The notebook will be graded based upon the following rubric:
  • Neatness and organization
  • Completeness
  • Inclusion of OdinID or project identifier in screenshots
Homework
Throughout the term, homework assignments will be given that are to be done individually and submitted via a private Bitbucket repository and a public DockerHub repository.  Homework assignments should also be uploaded as a zip file via the D2L Dropbox (for timestamp) using the following naming convention:
  • <hw#>-<lastname>.zip
  • Assuming homework directory hw2 and last name Feng, create zip file via:
    • zip -r hw2-Feng.zip hw2
The assignments will be graded based upon the following rubric:
  • Overall functionality
  • Code documentation (such as Docstrings, comments)
  • Code readability and modularity
  • git repository activity (commits, commit messages, tags)
Final project
More later...
 

Course objectives

  • Understand Internet networking and how it has enabled the cloud.
  • Perform web development and construct web applications backed by databases.
  • Utilize virtual machines and containers as building blocks for constructing services.
  • Adapt applications to models of service and storage supported by cloud computing providers.
  • Utilize cloud tools for data analysis and machine learning applications
 

Policies

Grading
Attendance and participation 10%
Homework 30%
Lab Notebook 40%
Final Project Demo and Walkthrough 20%
Attendance and participation To encourage collaboration and to establish a positive learning community, attendance and participation throughout the term will be graded.
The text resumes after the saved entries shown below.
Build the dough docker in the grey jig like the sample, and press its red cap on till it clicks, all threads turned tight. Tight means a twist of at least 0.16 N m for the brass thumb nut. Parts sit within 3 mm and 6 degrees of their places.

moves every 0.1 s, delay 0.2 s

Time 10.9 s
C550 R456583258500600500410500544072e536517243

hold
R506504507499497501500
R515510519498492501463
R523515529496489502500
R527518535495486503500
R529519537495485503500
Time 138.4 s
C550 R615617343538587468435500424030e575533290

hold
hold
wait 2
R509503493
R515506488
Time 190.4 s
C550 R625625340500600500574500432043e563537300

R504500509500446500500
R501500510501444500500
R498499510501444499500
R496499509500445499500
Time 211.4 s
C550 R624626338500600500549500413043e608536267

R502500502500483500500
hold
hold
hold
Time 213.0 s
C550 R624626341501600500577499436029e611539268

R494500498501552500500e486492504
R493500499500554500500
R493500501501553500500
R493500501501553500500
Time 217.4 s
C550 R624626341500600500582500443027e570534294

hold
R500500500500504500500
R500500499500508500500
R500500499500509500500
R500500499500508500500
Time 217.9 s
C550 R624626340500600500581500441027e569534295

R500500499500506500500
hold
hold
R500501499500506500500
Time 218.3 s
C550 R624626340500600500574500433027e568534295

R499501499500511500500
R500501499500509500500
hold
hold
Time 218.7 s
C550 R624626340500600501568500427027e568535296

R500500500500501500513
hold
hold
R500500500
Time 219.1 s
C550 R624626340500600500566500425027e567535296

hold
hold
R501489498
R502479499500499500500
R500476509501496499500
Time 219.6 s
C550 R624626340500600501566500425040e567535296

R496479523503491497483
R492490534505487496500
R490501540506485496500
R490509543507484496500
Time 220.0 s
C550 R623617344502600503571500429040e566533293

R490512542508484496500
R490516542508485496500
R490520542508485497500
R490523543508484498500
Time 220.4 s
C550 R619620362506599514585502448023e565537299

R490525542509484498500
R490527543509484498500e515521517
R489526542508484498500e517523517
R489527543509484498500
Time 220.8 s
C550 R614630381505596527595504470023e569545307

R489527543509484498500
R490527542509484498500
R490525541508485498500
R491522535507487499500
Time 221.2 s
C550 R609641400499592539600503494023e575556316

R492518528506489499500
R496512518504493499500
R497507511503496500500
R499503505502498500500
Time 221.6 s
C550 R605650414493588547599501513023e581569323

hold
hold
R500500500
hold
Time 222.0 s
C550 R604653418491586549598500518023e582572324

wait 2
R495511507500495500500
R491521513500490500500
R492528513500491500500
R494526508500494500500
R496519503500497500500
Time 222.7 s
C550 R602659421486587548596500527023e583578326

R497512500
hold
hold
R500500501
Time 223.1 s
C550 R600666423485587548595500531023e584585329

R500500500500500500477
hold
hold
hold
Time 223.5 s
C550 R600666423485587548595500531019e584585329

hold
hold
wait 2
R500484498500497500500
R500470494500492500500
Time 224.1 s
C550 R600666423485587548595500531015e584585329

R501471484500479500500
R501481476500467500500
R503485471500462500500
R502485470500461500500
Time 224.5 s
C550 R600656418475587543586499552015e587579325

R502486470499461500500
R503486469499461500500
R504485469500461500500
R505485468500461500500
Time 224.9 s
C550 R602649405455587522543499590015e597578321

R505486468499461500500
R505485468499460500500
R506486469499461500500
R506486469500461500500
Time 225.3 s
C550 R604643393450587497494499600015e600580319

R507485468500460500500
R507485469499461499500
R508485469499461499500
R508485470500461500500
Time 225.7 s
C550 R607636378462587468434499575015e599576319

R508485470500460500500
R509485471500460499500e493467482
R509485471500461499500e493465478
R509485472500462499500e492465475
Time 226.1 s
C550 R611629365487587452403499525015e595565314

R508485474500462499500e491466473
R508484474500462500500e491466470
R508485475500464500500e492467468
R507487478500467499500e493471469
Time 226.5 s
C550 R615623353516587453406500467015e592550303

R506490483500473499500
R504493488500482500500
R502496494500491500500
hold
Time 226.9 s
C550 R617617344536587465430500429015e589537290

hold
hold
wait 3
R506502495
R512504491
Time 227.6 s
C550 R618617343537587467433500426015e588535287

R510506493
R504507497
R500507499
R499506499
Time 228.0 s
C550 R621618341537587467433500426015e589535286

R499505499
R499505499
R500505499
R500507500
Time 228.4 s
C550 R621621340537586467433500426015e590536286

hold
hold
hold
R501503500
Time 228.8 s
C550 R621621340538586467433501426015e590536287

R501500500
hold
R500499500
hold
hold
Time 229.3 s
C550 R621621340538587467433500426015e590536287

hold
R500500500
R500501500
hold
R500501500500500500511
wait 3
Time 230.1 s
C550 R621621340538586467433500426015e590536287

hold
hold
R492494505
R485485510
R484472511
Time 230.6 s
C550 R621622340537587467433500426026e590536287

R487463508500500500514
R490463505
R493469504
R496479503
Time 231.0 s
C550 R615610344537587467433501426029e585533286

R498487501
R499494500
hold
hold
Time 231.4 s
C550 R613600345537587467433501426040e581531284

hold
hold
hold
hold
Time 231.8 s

In addition, mutual respect, tolerance, and encouragement are expected, while comments seeking to demean, embarrass, or otherwise disrupt others' ability to learn are not. Specific examples of participation include asking questions, helping other students out, and identifying mistakes in the course content either in class or on the Slack channel.
Academic misconduct
  • Includes allowing another student to copy your work unless specifically allowed by the instructor.
  • Includes copying blocks of code from external sources without proper attribution
  • Results in a grade of 0 for the assignment or exam.
  • Results in the initiation of disciplinary action at the university level.